From about 1993 to the present, the Canadian political class has sought to avoid marco-constitutional politics—the use of the so-called C-word (i.e., “constitution”). The focus has been economic policy, healthcare policy, global warming, the war on terror, and pretty much everything except the constitution. The focus of politics has been on making decisions within the existing constitutional framework rather than changing the constitutional issues themselves.
I have no insider knowledge of the process by which the planners of the Canada150 celebration decided to ignore the actual events of 1867. However, I suspect that they were thinking that any public events that commemorated earlier rounds of constitutional bargaining (e.g., high-profile visits by political leaders to the sites of the constitutional meetings of 1864 and 1866-7) might encourage political actors to re-open the subject of constitutional reform. The last thing any Canadian Prime Minister wants is to legitimate calls for another set of constitutional conferences. Instead, the Prime Minister wants to simply enjoy the festivities, which will culminate on 1 July, Canada’s national holiday and the precise moment when the Canadian constitution turns 150 years old. There will be a massive party and outdoor music festival in front of the Canadian parliament.

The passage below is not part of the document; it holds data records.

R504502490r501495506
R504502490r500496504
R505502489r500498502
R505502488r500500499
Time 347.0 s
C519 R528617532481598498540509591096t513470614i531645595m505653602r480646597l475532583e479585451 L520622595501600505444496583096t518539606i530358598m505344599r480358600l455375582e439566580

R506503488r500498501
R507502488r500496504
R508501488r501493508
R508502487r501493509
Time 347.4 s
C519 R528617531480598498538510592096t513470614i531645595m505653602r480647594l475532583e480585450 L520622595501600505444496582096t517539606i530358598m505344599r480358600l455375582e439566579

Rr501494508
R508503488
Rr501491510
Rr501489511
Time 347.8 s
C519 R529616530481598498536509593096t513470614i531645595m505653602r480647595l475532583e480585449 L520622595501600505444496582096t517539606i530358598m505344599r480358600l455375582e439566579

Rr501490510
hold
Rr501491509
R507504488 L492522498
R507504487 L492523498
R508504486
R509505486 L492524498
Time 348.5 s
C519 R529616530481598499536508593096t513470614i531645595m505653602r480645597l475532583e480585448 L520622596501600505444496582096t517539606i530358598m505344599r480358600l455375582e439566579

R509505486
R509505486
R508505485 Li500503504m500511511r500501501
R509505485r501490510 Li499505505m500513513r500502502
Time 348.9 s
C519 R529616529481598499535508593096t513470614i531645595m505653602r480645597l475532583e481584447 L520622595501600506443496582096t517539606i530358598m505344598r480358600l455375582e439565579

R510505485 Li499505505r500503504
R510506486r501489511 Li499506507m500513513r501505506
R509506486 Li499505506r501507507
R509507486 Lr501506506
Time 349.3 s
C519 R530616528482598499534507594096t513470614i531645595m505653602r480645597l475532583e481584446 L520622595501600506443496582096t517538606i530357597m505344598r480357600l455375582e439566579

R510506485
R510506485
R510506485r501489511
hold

As if on cue, the Quebec government announced on 1 June that it was seeking to re-open the subject of the constitution. It proposed a gathering of political leaders from across Canada so that the constitution can be re-written so as to satisfy its five demands for constitutional change, along with demands that may come from Aboriginal Peoples. In releasing a document with its proposals for constitutional change, the Quebec government explicitly stated that the timing of its publication was connected to sesquicentennial celebrations. The government’s 200-page policy paper (available in French here and in English here) refers to the sesquicentennial and the events of 1867 and declared that: “We must work to re-establish what Quebecers have always wanted since 1867: a Canada that accepts them for who they are….” The first 40 or so pages of the document consist of a historical narrative covering Quebec history from before 1867 to the 1995 Referendum on Quebec independence.
The timing of the Quebec’s government decision to re-open the constitution strongly suggests that historical anniversaries can become performative. In my view, it illustrates the utility of the growing body of research in management, and indeed across the social sciences, on social memory and the power of history to shape action in the present.